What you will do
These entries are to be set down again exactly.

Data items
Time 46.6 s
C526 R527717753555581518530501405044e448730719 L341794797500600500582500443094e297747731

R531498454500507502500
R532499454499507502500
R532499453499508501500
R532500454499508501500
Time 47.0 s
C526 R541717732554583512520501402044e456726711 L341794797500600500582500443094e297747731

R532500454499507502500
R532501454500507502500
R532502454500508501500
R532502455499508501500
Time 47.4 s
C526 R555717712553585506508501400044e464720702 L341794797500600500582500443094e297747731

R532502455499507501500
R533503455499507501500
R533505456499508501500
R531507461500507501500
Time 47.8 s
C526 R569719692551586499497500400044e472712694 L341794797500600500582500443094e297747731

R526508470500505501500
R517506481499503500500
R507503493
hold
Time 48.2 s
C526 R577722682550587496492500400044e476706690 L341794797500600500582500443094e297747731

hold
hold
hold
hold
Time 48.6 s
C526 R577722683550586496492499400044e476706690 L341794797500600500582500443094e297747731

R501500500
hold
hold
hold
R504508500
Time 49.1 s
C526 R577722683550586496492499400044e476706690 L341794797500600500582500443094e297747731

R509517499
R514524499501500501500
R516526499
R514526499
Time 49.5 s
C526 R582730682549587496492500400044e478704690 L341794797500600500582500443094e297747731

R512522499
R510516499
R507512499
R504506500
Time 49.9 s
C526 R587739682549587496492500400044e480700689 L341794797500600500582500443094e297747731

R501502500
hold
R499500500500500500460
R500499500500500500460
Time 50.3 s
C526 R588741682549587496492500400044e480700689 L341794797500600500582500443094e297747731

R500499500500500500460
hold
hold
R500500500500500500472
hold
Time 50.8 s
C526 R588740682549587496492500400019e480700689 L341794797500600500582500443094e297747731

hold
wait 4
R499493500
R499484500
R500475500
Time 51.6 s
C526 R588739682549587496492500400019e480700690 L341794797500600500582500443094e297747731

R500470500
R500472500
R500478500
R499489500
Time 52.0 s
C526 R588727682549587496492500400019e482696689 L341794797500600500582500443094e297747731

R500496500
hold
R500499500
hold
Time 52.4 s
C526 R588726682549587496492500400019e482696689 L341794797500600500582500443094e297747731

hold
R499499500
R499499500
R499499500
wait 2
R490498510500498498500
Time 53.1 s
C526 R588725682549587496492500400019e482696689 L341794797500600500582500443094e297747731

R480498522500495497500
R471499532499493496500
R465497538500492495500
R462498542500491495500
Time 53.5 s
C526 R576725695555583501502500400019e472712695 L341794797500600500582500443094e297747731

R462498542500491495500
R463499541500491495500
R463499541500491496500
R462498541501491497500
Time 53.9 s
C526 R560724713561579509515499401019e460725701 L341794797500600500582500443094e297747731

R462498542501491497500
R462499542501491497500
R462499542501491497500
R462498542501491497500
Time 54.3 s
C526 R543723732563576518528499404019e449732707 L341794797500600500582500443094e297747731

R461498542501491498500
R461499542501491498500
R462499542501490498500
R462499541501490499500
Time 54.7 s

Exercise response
Time 46.6 s
C526 R527717753555581518530501405044e448730719 L341794797500600500582500443094e297747731

R531498454500507502500
R532499454499507502500
R532499453499508501500
R532500454499508501500
Time 47.0 s
C526 R541717732554583512520501402044e456726711 L341794797500600500582500443094e297747731

R532500454499507502500
R532501454500507502500
R532502454500508501500
R532502455499508501500
Time 47.4 s
C526 R555717712553585506508501400044e464720702 L341794797500600500582500443094e297747731

R532502455499507501500
R533503455499507501500
R533505456499508501500
R531507461500507501500
Time 47.8 s
C526 R569719692551586499497500400044e472712694 L341794797500600500582500443094e297747731

R526508470500505501500
R517506481499503500500
R507503493
hold
Time 48.2 s
C526 R577722682550587496492500400044e476706690 L341794797500600500582500443094e297747731

hold
hold
hold
hold
Time 48.6 s
C526 R577722683550586496492499400044e476706690 L341794797500600500582500443094e297747731

R501500500
hold
hold
hold
R504508500
Time 49.1 s
C526 R577722683550586496492499400044e476706690 L341794797500600500582500443094e297747731

R509517499
R514524499501500501500
R516526499
R514526499
Time 49.5 s
C526 R582730682549587496492500400044e478704690 L341794797500600500582500443094e297747731

R512522499
R510516499
R507512499
R504506500
Time 49.9 s
C526 R587739682549587496492500400044e480700689 L341794797500600500582500443094e297747731

R501502500
hold
R499500500500500500460
R500499500500500500460
Time 50.3 s
C526 R588741682549587496492500400044e480700689 L341794797500600500582500443094e297747731

R500499500500500500460
hold
hold
R500500500500500500472
hold
Time 50.8 s
C526 R588740682549587496492500400019e480700689 L341794797500600500582500443094e297747731

hold
wait 4
R499493500
R499484500
R500475500
Time 51.6 s
C526 R588739682549587496492500400019e480700690 L341794797500600500582500443094e297747731

R500470500
R500472500
R500478500
R499489500
Time 52.0 s
C526 R588727682549587496492500400019e482696689 L341794797500600500582500443094e297747731

R500496500
hold
R500499500
hold
Time 52.4 s
C526 R588726682549587496492500400019e482696689 L341794797500600500582500443094e297747731

hold
R499499500
R499499500
R499499500
wait 2
R490498510500498498500
Time 53.1 s
C526 R588725682549587496492500400019e482696689 L341794797500600500582500443094e297747731

R480498522500495497500
R471499532499493496500
R465497538500492495500
R462498542500491495500
Time 53.5 s
C526 R576725695555583501502500400019e472712695 L341794797500600500582500443094e297747731

R462498542500491495500
R463499541500491495500
R463499541500491496500
R462498541501491497500
Time 53.9 s
C526 R560724713561579509515499401019e460725701 L341794797500600500582500443094e297747731

R462498542501491497500
R462499542501491497500
R462499542501491497500
R462498542501491497500
Time 54.3 s
C526 R543723732563576518528499404019e449732707 L341794797500600500582500443094e297747731

R461498542501491498500
R461499542501491498500
R462499542501490498500
R462499541501490499500
Time 54.7 s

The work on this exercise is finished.